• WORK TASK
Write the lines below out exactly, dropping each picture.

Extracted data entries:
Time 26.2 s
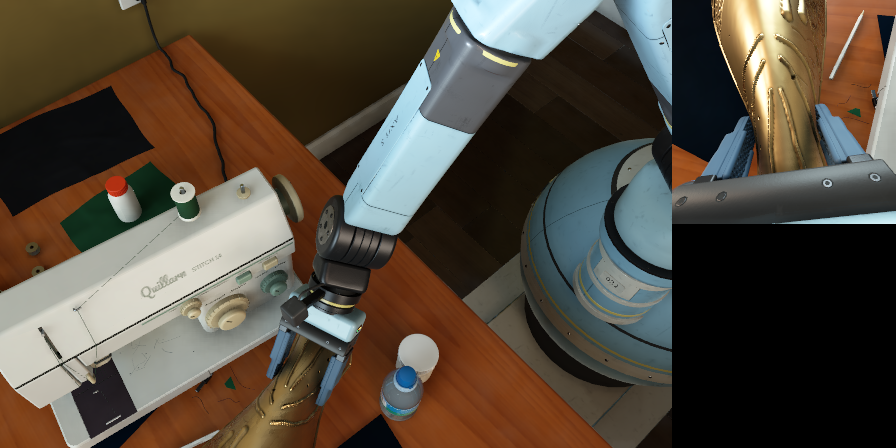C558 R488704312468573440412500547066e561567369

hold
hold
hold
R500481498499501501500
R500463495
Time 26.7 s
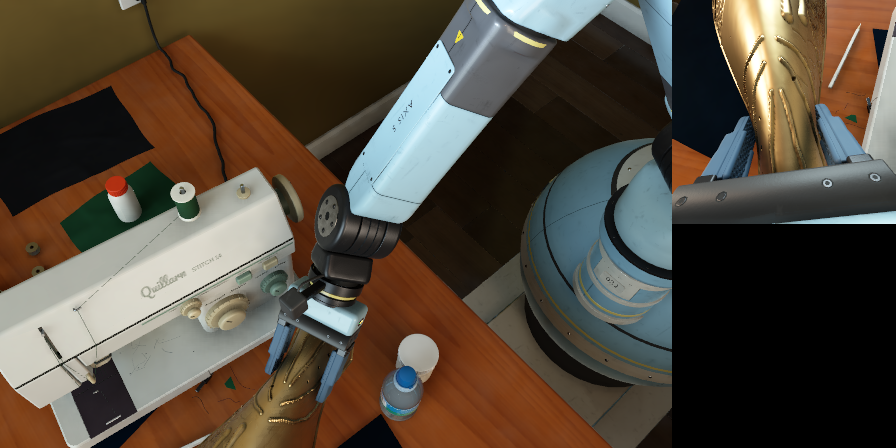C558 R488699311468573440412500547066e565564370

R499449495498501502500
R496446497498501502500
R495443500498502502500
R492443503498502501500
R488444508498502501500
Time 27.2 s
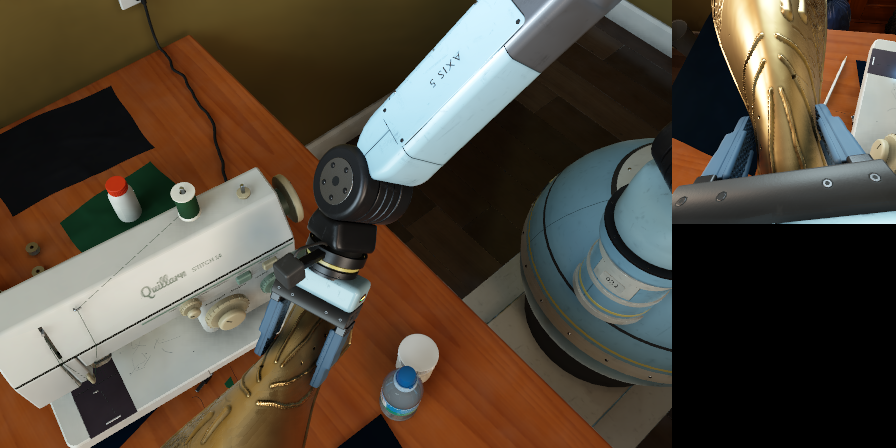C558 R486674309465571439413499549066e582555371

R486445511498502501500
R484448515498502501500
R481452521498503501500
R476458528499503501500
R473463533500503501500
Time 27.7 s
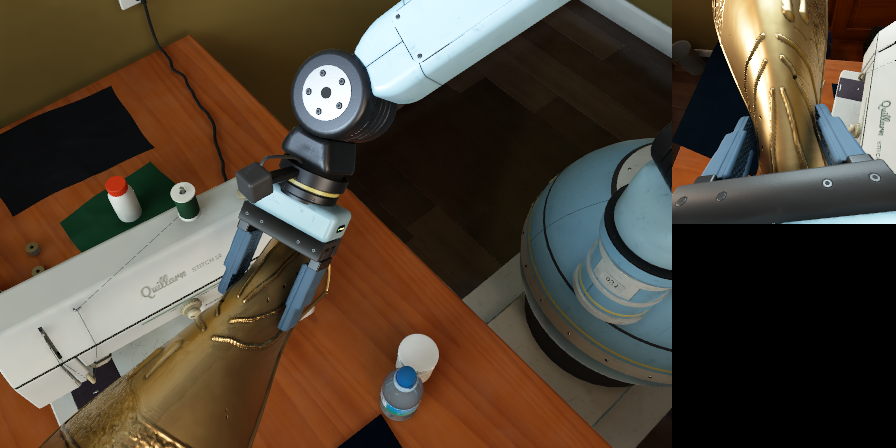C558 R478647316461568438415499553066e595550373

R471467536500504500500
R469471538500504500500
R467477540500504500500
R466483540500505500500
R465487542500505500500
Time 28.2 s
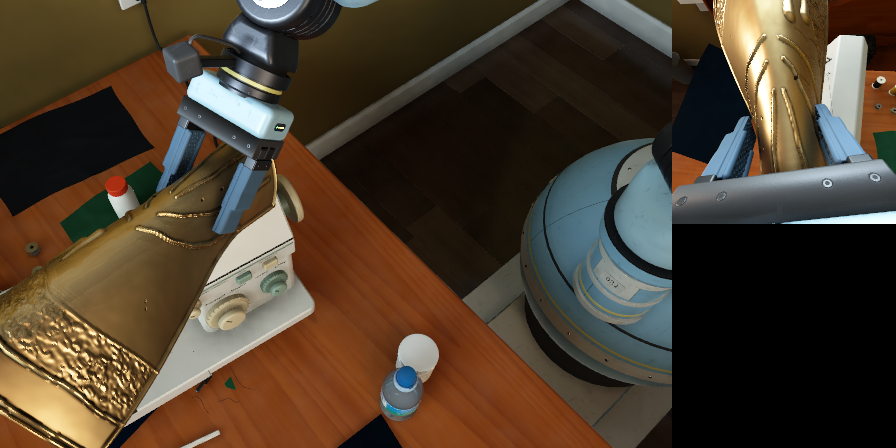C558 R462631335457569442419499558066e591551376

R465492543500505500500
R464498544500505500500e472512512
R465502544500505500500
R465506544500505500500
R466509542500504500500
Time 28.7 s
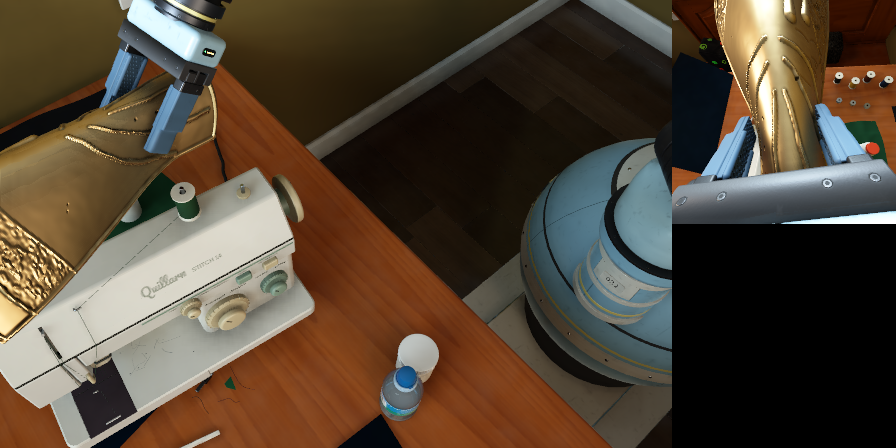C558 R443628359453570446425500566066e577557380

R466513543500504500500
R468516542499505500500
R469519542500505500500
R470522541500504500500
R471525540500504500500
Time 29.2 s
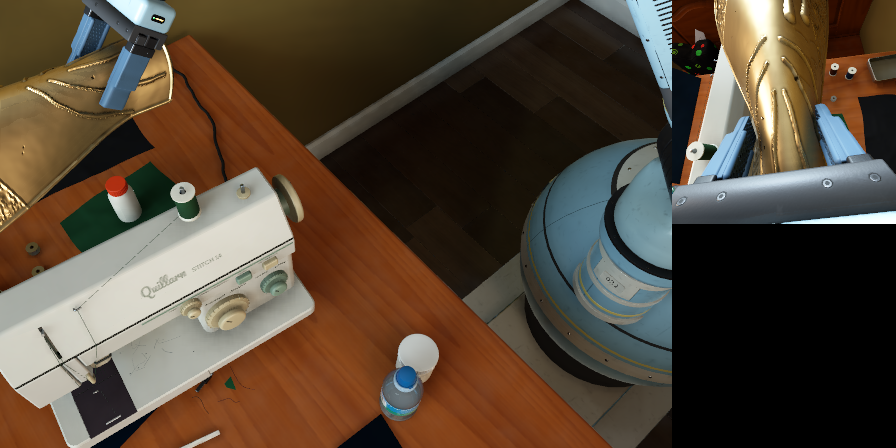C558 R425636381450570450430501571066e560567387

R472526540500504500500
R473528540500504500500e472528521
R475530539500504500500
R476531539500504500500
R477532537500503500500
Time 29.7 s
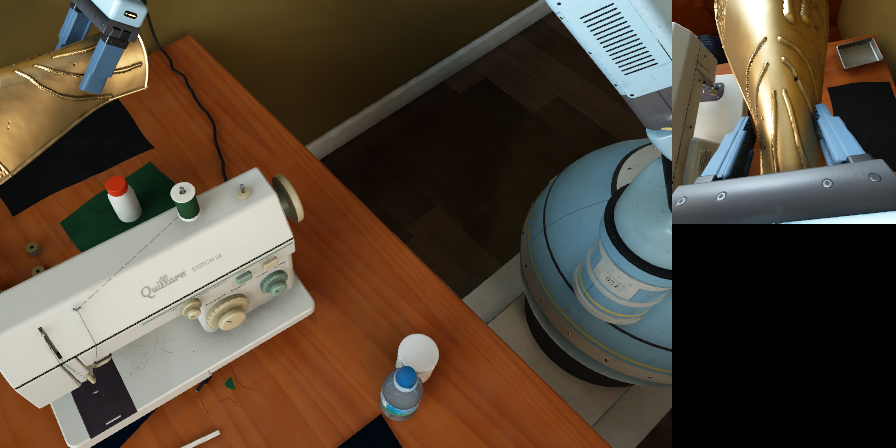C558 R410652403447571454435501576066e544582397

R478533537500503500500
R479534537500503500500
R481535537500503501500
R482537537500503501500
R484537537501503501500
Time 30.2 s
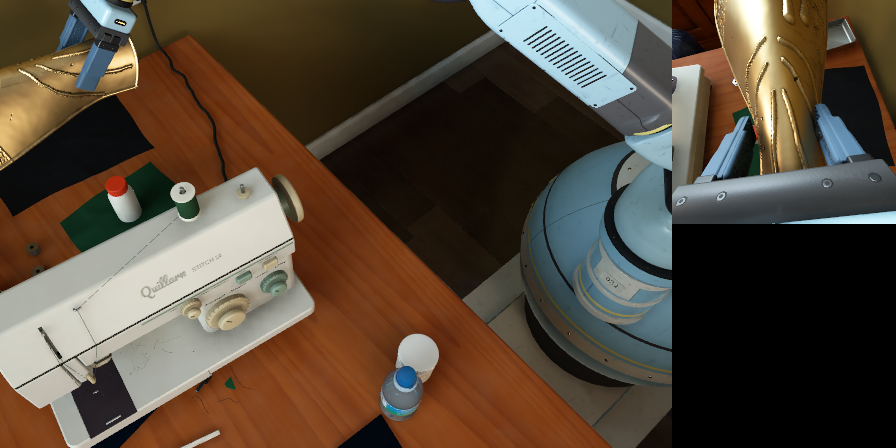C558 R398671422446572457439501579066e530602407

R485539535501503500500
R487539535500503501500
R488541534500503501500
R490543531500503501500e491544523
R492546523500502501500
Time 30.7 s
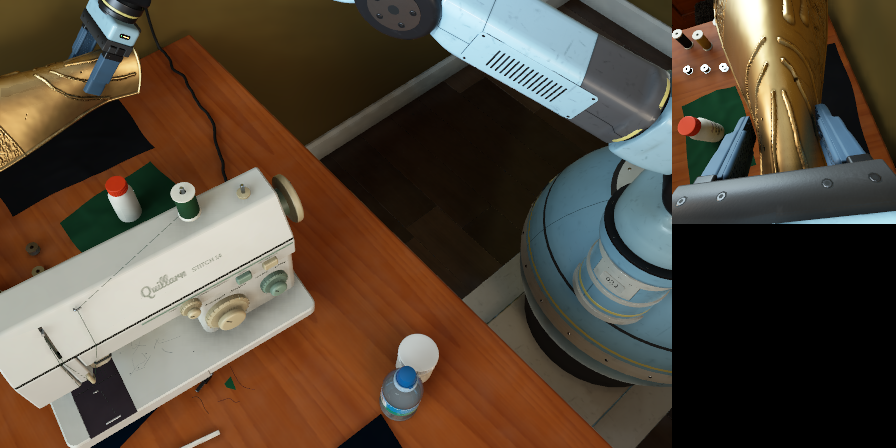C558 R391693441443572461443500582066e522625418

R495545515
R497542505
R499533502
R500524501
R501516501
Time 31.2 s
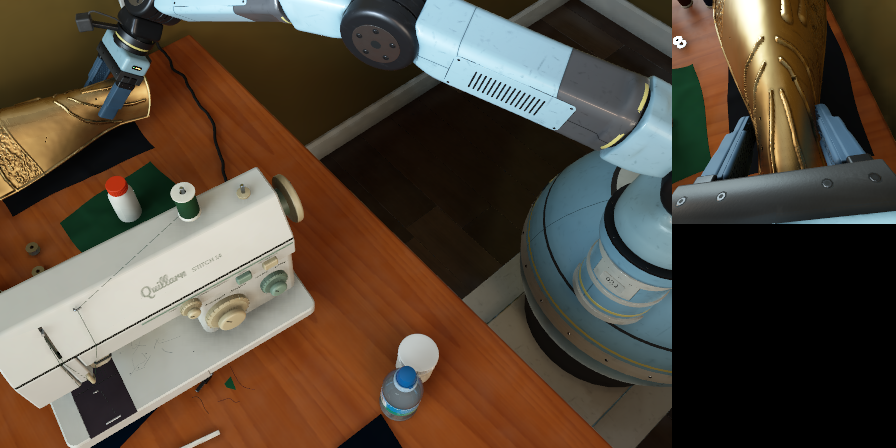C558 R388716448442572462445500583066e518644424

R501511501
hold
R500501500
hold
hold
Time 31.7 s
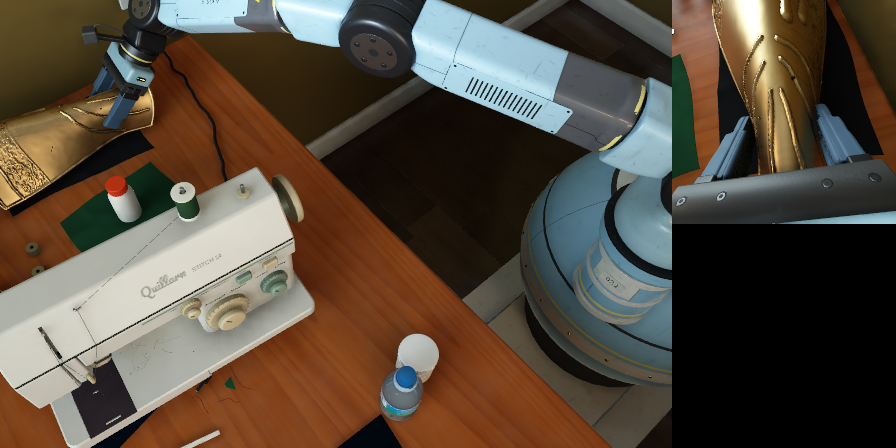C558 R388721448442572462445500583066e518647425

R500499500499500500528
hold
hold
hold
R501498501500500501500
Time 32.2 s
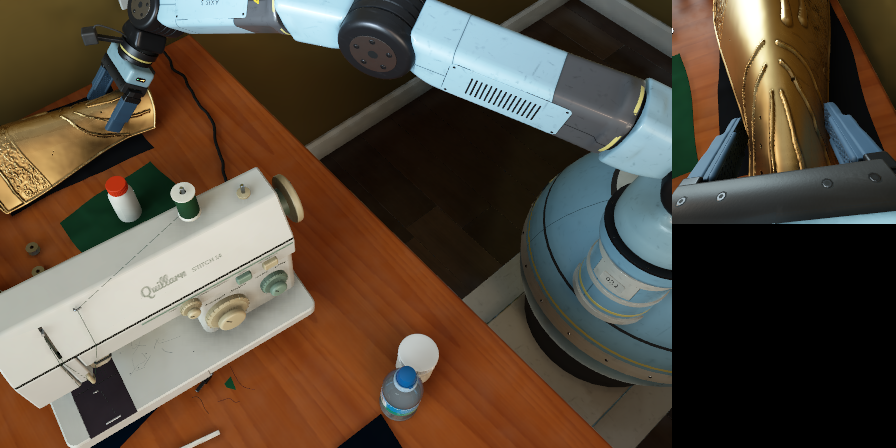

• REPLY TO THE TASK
Time 26.2 s
C558 R488704312468573440412500547066e561567369

hold
hold
hold
R500481498499501501500
R500463495
Time 26.7 s
C558 R488699311468573440412500547066e565564370

R499449495498501502500
R496446497498501502500
R495443500498502502500
R492443503498502501500
R488444508498502501500
Time 27.2 s
C558 R486674309465571439413499549066e582555371

R486445511498502501500
R484448515498502501500
R481452521498503501500
R476458528499503501500
R473463533500503501500
Time 27.7 s
C558 R478647316461568438415499553066e595550373

R471467536500504500500
R469471538500504500500
R467477540500504500500
R466483540500505500500
R465487542500505500500
Time 28.2 s
C558 R462631335457569442419499558066e591551376

R465492543500505500500
R464498544500505500500e472512512
R465502544500505500500
R465506544500505500500
R466509542500504500500
Time 28.7 s
C558 R443628359453570446425500566066e577557380

R466513543500504500500
R468516542499505500500
R469519542500505500500
R470522541500504500500
R471525540500504500500
Time 29.2 s
C558 R425636381450570450430501571066e560567387

R472526540500504500500
R473528540500504500500e472528521
R475530539500504500500
R476531539500504500500
R477532537500503500500
Time 29.7 s
C558 R410652403447571454435501576066e544582397

R478533537500503500500
R479534537500503500500
R481535537500503501500
R482537537500503501500
R484537537501503501500
Time 30.2 s
C558 R398671422446572457439501579066e530602407

R485539535501503500500
R487539535500503501500
R488541534500503501500
R490543531500503501500e491544523
R492546523500502501500
Time 30.7 s
C558 R391693441443572461443500582066e522625418

R495545515
R497542505
R499533502
R500524501
R501516501
Time 31.2 s
C558 R388716448442572462445500583066e518644424

R501511501
hold
R500501500
hold
hold
Time 31.7 s
C558 R388721448442572462445500583066e518647425

R500499500499500500528
hold
hold
hold
R501498501500500501500
Time 32.2 s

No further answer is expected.